乳製品のアレルギーや過敏症はかなりよくあること。あなた自身はそうでなくても、乳製品が苦手な人が周りにいたりするでしょう。

「プロバイオティクス/プレバイオティクス国際科学協会」(ISAPP)の科学担当役員を務めるメアリー・エレン・サンダースさん(博士)によると、本当の「乳製品不耐性」は、ふたつタイプあるうちのひとつになります。「それは『乳糖(ラクトース)不耐症』と呼ばれ、乳製品に含まれる乳糖を消化するための酵素、『ラクターゼ』を十分に作れない場合です」

もうひとつのタイプが何かといえば、乳製品のたんぱく質に対するアレルギー。これは「成人ではとてもまれですが、子供のおよそ2%がこのアレルギーを持っています」(サンダースさん)。乳製品アレルギーは、下痢や腹痛からじんましんまで実にさまざまな反応を引き起こします。

乳糖不耐症の人(実は著者も)は、このようなアレルギー反応は出ません。乳糖不耐症の場合、乳製品に含まれる乳糖は未消化のまま大腸に送られます。そして腸内細菌によって代謝されて、下痢やさしこみ、膨満感、腸内ガスなどのありがたくない副作用が現れます。このような症状を避けるには、牛乳を飲まないこと。でも、チーズなどの乳製品が好きなら、プロバイオティクスが役に立つかもしれません。

私はプロバイオティクスの食べ物や飲み物を摂りはじめて、身体が乳製品をずっとよく受け付けるようになったと実感しています。乳製品に神経質になる必要もなくなり、またピザまで食べているほど。変化は胃腸だけではありません。以前は牛乳を見ただけで肌にブツブツができたのに、今では乳製品を摂っても吹き出物とは無縁です。

プロバイオティクスを摂るとどうしてそうなるのか?

プロバイオティクスを使って、乳製品(ほかの食べ物でも!)に対する過敏症を和らげる効果があったのは、私だけではありません。証拠になるエピソードは至るところに。この効果を科学的に理解するため、プロバイオティクスサプリメントのメーカー「Just Thrive Probiotic & Antioxidant」の微生物学者で、主任科学担当役員のキラン・クリシュナンさんにお話を伺いました。

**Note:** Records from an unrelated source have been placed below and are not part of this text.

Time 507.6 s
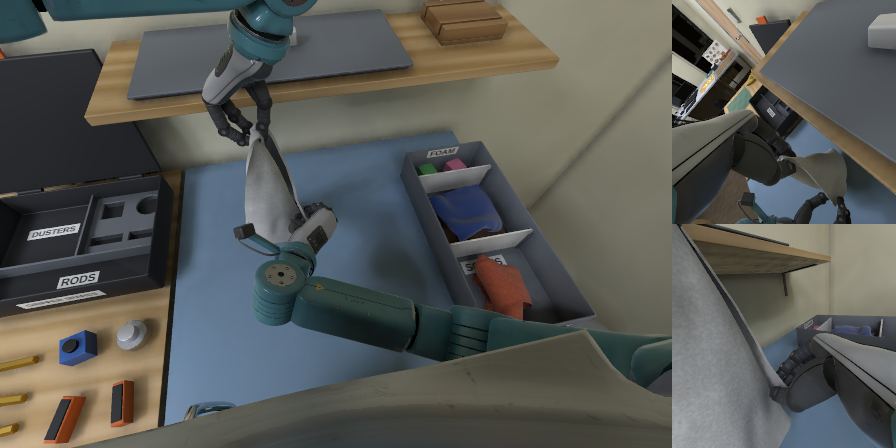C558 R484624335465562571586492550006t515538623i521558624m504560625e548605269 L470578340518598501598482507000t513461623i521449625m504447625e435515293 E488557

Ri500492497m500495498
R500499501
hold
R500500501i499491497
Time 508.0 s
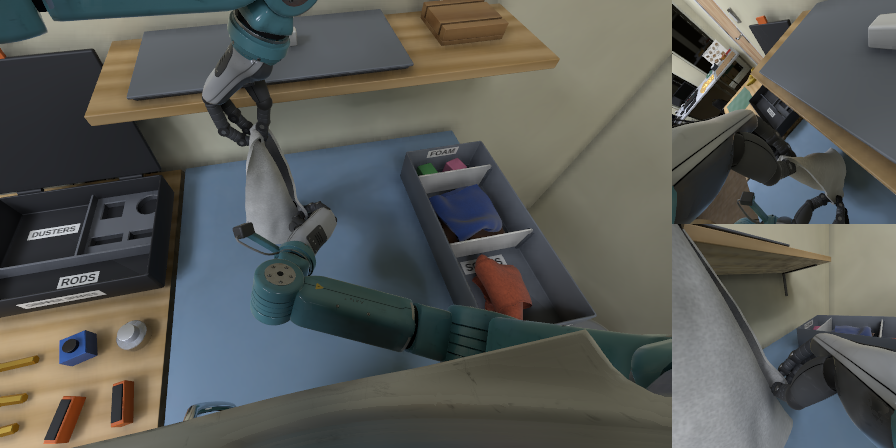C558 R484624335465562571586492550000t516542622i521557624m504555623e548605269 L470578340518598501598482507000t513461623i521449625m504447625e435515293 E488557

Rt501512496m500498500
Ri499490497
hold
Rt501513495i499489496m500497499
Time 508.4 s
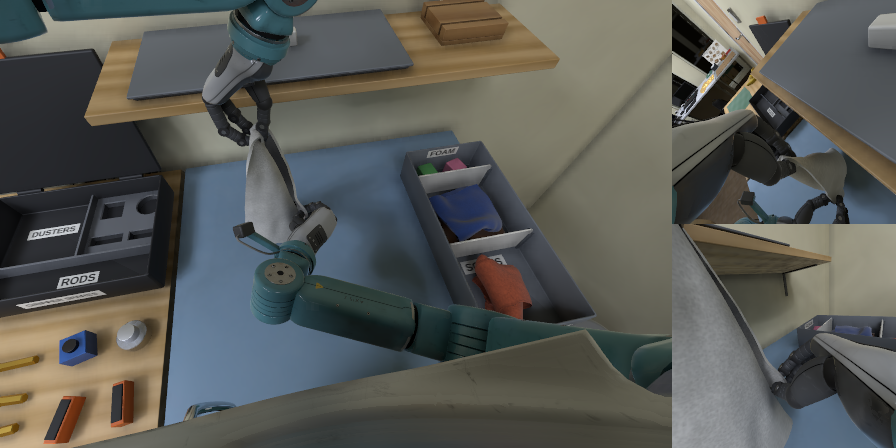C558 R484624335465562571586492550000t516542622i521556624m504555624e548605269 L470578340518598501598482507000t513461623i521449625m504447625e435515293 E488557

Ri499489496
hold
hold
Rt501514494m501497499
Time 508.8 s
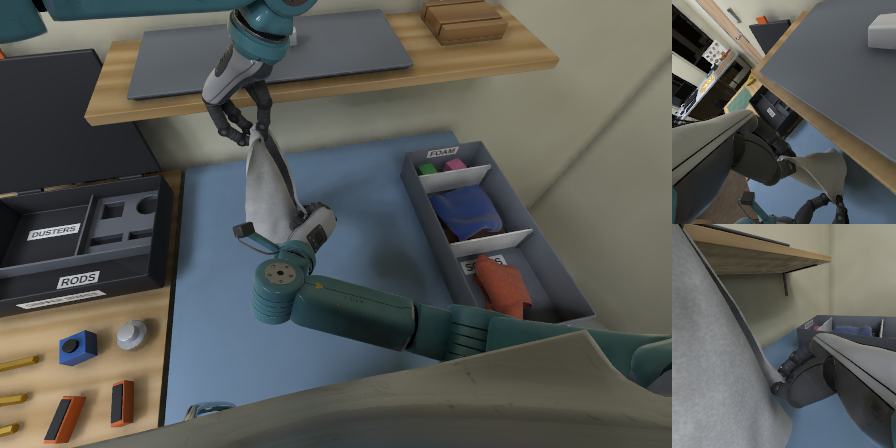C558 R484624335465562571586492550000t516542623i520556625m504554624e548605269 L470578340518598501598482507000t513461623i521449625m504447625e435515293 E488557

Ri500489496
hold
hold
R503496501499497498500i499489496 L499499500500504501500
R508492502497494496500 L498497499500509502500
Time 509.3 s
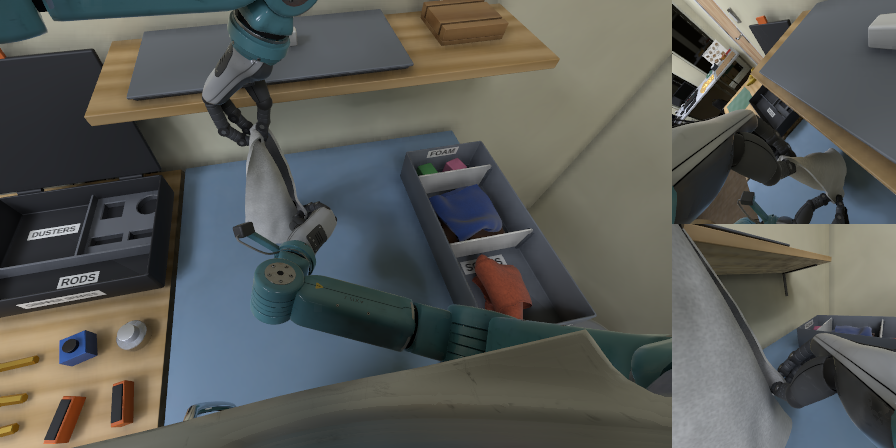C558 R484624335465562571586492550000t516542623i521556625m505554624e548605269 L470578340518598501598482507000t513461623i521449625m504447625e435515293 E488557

最初に私が知りたかったこと、それはプロバイオティクスが実際に腸にどんなことをするのか。どうしてこの(今では私も大好きな)バクテリアは、消化を助ける最強の働き者なのか? クリシュナンさんによると、最初に知っておいてほしいのが、すべてのプロバイオティクスが消化管の中ではたらくわけではないということです。でも、消化管の中ではたらくタイプのプロバイオティクスは、いくつかの方法で消化を助けるのだそう。

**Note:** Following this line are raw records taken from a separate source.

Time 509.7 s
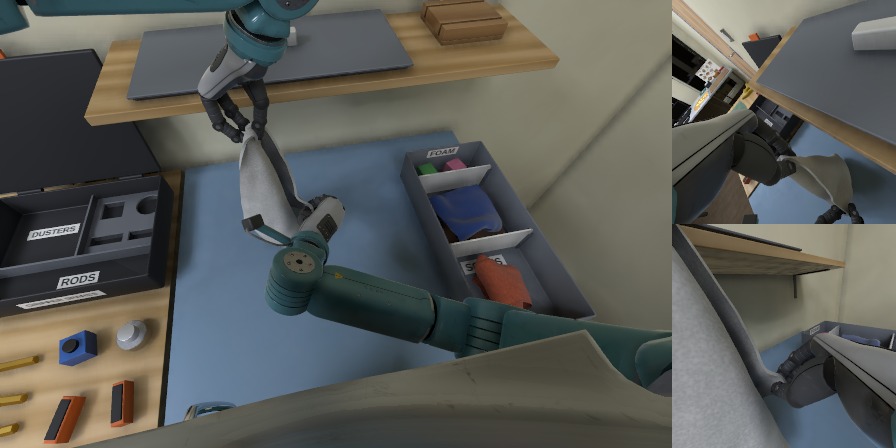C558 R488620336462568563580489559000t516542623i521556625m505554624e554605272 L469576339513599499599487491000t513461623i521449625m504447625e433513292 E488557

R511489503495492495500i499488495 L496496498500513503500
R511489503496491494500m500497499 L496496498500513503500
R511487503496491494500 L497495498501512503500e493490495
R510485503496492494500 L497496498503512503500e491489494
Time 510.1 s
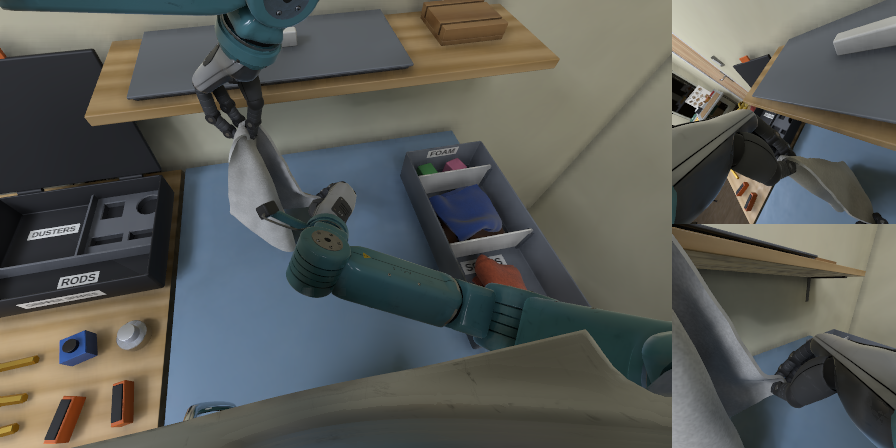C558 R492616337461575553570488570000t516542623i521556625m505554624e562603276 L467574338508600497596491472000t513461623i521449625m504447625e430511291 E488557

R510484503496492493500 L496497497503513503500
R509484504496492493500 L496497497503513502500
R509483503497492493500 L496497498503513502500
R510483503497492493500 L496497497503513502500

まず、プロバイオティクスは食べ物が消化管の中を進みやすくします、とクリシュナンさん。「腸の動きをよくするのです。これは食べ物が詰まったり、消化管から出てゆくのに長くかかりすぎたりして、腐敗しないようにするために大切です」。素晴らしい!同時にプロバイオティクスには、食べ物の分解と消化を助けて、食べ物に含まれる栄養分を吸収しやすくする働きも。

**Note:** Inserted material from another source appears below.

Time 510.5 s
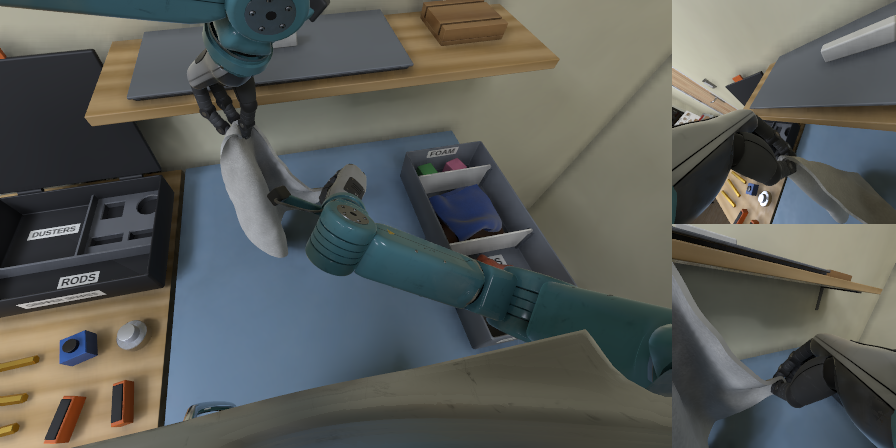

また、プロバイオティクスは消化の間に食べ物を変化させることもできます。クリシュナンさんは、食べ物をビタミンB類やほかの代謝物に変える例をあげてくれました。「これらの代謝物は、代謝を管理し、炎症を軽減し、脂肪の燃焼を高め、健康的な免疫系を保つうえで重要な役割を果たしています」。プロバイオティクスは、腸内ガスや膨満感のような消化に関連する問題も軽減。

乳糖への過敏症を和らげてくれる

基本的に、プロバイオティクスは腸全体をできるだけ最高の状態にするために役立っています。でも、乳製品不耐性の場合は?特に乳製品不耐性の人でプロバイオティクスがどのように作用するのかを調べた多数の人を対象にした科学的研究はありませんが、一般的なアレルギーに関する科学的な証拠ならあります。ある大規模な研究によると、プロバイオティクス食品を食べると、「アレルギーと喘息が大きく減った」とか。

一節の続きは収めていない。